You can read more about the contents of an image on Docker's GitHub at https://github.com/moby/moby/blob/master/image/spec/v1.md.
As we mentioned in the previous section, a running container uses a container layer that is "on top" of the base image layer, as shown in the following diagram:
The image layers cannot be written to since they are in a read-only state, but the temporary container layer is in a writeable state. Any data that you add to the container is stored in this layer and will be retained as long as the container is running.
To deal with multiple layers efficiently, Docker implements copy-on-write, which means that if a file already exists, it will not be created. However, if a file is required that does not exist in the current image, it will be written. In the container world, if a file exists in a lower layer, the layers above it do not need to include it. For example, if layer 1 had a file called
/opt/nginx/index.html in it, layer 2 does not need the same file in its layer.

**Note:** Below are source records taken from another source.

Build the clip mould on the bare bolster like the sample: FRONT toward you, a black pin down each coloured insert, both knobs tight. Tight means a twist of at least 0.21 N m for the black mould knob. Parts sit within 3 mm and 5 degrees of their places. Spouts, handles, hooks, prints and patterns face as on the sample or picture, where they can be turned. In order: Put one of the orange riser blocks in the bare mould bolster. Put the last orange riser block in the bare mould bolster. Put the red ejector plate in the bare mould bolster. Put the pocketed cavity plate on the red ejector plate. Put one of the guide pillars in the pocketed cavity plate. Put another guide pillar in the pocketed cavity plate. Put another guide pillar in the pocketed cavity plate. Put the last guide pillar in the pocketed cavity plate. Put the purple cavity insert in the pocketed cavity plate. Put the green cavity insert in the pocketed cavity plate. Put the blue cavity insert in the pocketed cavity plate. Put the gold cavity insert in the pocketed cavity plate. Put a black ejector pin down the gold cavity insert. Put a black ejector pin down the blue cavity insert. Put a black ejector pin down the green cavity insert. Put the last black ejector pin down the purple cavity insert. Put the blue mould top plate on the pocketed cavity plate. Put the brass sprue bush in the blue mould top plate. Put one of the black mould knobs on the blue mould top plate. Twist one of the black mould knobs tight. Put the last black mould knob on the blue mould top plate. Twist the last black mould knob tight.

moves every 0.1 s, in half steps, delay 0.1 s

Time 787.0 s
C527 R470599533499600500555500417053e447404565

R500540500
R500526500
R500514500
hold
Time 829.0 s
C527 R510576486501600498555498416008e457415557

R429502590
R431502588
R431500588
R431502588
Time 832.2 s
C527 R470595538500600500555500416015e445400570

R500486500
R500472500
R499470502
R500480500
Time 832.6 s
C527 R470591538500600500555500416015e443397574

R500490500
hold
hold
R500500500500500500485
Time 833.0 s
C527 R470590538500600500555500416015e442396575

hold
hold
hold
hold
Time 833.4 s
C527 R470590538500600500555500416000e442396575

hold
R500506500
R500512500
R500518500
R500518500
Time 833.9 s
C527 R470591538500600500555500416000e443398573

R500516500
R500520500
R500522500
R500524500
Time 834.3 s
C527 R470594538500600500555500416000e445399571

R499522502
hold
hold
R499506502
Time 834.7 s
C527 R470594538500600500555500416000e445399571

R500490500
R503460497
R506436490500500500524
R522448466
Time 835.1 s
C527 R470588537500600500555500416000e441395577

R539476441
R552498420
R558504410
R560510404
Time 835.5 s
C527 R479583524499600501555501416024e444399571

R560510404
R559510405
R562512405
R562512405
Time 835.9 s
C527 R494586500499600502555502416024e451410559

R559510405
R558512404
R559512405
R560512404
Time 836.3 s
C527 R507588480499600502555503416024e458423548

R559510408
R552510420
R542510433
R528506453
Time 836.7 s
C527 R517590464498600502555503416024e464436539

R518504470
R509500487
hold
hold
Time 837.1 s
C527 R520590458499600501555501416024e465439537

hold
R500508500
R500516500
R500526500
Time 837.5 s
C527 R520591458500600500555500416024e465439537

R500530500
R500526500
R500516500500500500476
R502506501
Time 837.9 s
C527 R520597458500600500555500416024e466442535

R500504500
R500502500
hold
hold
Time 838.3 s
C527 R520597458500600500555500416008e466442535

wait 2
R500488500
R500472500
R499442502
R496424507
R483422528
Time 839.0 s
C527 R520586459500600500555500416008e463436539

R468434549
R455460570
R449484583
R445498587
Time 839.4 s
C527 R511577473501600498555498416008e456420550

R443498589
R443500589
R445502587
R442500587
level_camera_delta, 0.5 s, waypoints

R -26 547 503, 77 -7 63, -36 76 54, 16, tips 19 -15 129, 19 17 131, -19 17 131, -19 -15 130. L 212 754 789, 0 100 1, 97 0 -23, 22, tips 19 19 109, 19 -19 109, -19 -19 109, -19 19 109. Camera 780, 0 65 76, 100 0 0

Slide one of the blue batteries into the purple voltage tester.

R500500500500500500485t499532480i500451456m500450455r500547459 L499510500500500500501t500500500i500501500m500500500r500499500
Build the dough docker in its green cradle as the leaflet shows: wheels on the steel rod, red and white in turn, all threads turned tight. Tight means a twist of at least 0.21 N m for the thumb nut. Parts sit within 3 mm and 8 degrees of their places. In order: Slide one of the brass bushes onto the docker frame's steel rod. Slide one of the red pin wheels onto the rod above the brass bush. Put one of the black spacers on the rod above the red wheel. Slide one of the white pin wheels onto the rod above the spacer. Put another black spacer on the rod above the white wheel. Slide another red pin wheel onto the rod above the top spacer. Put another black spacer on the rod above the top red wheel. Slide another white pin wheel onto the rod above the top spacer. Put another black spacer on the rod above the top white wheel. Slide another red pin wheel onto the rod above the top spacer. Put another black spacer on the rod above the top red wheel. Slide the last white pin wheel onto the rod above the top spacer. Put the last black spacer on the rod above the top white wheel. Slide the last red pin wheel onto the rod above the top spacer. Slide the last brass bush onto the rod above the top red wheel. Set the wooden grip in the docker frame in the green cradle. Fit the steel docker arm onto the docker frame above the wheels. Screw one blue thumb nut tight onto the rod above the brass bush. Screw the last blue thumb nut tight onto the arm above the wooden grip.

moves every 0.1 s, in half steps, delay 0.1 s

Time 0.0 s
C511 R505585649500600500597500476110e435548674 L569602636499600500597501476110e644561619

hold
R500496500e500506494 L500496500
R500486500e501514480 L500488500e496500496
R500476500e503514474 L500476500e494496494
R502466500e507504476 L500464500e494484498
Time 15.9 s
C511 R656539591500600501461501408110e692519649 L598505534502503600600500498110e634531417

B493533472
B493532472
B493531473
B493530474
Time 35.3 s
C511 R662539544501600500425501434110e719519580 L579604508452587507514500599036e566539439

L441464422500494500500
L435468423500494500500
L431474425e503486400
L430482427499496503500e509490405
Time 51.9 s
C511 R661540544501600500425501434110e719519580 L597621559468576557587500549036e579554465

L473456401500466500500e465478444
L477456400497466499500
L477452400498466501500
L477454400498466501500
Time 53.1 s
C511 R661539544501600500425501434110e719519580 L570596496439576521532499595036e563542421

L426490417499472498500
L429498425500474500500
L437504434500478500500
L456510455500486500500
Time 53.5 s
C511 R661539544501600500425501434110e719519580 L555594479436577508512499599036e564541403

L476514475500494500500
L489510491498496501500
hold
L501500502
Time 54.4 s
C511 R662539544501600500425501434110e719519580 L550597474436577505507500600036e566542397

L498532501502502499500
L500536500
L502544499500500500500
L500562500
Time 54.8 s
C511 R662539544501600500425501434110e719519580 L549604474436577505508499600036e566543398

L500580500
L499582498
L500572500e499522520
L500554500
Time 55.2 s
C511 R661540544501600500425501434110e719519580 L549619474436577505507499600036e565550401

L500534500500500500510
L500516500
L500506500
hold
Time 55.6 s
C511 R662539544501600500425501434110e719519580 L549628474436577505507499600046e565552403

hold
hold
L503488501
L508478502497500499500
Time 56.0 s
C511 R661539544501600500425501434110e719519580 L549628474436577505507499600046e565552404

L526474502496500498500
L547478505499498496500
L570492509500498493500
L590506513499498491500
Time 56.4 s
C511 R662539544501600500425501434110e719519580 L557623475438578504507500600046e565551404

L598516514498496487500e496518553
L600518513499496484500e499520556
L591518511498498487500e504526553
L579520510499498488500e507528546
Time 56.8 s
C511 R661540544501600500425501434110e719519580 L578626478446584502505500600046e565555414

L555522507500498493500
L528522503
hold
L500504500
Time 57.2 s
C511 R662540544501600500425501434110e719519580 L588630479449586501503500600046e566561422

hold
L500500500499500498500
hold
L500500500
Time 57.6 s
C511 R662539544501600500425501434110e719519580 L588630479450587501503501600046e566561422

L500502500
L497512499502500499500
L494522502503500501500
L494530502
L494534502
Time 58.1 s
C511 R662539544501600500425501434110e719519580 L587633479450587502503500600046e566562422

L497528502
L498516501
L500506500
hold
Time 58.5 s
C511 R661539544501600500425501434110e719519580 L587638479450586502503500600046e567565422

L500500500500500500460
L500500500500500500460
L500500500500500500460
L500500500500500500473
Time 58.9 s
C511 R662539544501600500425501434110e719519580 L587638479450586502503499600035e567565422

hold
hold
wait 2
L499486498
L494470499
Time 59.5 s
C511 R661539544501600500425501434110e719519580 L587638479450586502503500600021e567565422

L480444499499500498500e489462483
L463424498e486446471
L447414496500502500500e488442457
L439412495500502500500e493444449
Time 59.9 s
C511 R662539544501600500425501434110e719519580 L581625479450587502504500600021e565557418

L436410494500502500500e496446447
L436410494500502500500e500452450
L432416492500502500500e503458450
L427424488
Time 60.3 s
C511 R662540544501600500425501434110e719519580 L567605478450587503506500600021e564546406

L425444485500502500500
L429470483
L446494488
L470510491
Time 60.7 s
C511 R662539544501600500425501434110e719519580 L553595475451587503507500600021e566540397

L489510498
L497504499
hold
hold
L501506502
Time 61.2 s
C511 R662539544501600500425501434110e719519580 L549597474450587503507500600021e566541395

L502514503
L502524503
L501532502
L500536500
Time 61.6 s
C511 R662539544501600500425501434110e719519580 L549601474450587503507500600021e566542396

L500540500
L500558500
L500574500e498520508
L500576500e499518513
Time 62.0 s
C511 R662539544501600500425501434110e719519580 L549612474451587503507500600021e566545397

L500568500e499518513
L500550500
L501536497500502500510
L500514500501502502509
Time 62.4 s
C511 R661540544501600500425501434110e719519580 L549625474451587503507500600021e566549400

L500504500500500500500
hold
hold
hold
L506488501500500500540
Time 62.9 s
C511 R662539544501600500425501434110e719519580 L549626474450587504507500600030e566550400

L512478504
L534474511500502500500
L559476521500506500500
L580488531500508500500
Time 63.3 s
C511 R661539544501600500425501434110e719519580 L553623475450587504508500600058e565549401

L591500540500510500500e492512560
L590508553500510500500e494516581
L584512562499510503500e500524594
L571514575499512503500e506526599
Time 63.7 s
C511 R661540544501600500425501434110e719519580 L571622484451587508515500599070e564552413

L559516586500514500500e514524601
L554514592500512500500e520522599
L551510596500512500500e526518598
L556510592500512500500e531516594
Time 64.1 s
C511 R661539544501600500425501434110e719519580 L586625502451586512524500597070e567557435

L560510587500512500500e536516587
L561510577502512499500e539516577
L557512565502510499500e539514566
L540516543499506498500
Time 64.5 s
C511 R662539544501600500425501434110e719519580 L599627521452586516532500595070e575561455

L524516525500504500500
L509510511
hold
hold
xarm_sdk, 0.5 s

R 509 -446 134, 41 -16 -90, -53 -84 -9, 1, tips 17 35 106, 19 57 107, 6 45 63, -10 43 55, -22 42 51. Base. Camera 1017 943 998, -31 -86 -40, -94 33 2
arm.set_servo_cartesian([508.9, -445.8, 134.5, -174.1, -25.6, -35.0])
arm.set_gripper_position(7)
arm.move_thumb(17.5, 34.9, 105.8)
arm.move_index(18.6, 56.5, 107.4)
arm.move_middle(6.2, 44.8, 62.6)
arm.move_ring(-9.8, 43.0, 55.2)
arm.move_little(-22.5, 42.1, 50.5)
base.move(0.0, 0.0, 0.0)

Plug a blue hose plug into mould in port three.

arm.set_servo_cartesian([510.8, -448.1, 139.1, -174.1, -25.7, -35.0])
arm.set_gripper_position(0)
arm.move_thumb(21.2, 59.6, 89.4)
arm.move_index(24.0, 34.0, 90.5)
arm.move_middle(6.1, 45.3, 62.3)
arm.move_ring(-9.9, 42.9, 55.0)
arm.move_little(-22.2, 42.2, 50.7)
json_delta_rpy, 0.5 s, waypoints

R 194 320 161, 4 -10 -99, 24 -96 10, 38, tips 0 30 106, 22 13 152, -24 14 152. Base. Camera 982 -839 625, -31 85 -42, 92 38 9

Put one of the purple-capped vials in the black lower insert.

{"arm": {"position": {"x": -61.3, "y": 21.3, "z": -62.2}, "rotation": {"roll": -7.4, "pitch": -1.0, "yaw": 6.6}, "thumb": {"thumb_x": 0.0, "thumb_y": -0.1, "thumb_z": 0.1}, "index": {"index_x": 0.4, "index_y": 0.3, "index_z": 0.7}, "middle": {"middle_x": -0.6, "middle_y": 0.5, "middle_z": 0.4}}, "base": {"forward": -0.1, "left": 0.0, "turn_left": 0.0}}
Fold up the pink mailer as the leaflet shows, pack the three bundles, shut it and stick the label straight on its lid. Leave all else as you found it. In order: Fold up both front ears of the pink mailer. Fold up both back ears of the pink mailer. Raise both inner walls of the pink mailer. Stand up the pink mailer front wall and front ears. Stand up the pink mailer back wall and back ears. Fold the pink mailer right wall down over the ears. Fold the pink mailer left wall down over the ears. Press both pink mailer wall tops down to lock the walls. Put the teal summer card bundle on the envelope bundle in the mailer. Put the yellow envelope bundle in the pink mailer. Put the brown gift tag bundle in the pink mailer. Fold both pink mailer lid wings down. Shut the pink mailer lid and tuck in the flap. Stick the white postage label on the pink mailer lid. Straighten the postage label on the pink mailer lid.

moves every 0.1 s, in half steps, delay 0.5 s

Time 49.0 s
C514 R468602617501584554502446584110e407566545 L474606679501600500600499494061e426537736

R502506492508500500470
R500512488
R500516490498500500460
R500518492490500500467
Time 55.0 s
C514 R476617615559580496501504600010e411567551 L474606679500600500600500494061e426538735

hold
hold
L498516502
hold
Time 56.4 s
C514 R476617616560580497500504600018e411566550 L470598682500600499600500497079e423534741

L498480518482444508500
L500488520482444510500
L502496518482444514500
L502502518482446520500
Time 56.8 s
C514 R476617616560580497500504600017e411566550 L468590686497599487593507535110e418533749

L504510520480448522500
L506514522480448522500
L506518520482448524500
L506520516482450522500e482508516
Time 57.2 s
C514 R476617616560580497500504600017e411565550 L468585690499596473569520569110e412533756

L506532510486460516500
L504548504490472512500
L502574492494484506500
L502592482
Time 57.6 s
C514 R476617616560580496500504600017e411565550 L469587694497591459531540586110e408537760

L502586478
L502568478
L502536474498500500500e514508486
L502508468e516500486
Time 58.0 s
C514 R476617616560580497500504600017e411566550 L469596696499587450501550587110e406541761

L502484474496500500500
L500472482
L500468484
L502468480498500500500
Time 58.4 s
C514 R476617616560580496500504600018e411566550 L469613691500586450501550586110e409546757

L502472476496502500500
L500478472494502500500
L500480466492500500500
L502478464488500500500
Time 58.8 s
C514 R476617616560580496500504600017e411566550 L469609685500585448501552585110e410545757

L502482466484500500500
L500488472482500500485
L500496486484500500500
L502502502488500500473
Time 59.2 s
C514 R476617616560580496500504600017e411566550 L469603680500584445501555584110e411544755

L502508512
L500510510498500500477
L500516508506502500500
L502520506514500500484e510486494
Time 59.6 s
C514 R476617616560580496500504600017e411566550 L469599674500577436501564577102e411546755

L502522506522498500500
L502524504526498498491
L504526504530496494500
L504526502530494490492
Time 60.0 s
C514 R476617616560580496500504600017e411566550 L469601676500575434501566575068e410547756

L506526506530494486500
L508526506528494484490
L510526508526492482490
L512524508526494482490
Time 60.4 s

This explains how the system handles files that either exist or do not exist, but what about a file that has been modified? There will be times where you'll need to "replace" a file that is in a lower layer. You may need to do this when you are building an image or as a temporary fix to a running container issue. The copy-on-write system knows how to deal with these issues. Since images read from the top down, the container uses only the highest layer file. If your system had a
/opt/nginx/index.html file in layer 1 and you modified and saved the file, the running container would store the new file in the container layer. Since the container layer is the topmost layer, the new copy of
index.html would always be read before the older version in the image layer.
We will talk about how to use persistent disks in Chapter 2, Working with Docker Data. For now, we will just provide a brief introduction.
Being limited to ephemeral-only containers would severely limit the use cases for Docker. It is very likely that you will have some use cases that will require persistent storage, or data that will remain if you stop a container.
This may seem like we are contradicting our earlier statement that containers are ephemeral, but that is still true. When you store data in the container image layer, the base image does not change. When the container is removed from the host, the container layer is also removed. If the same image is used to start a new container, a new container image layer is also created. So, the container is ephemeral, but by adding a Docker volume to the container, you can store data outside of the container, thus gaining data persistency.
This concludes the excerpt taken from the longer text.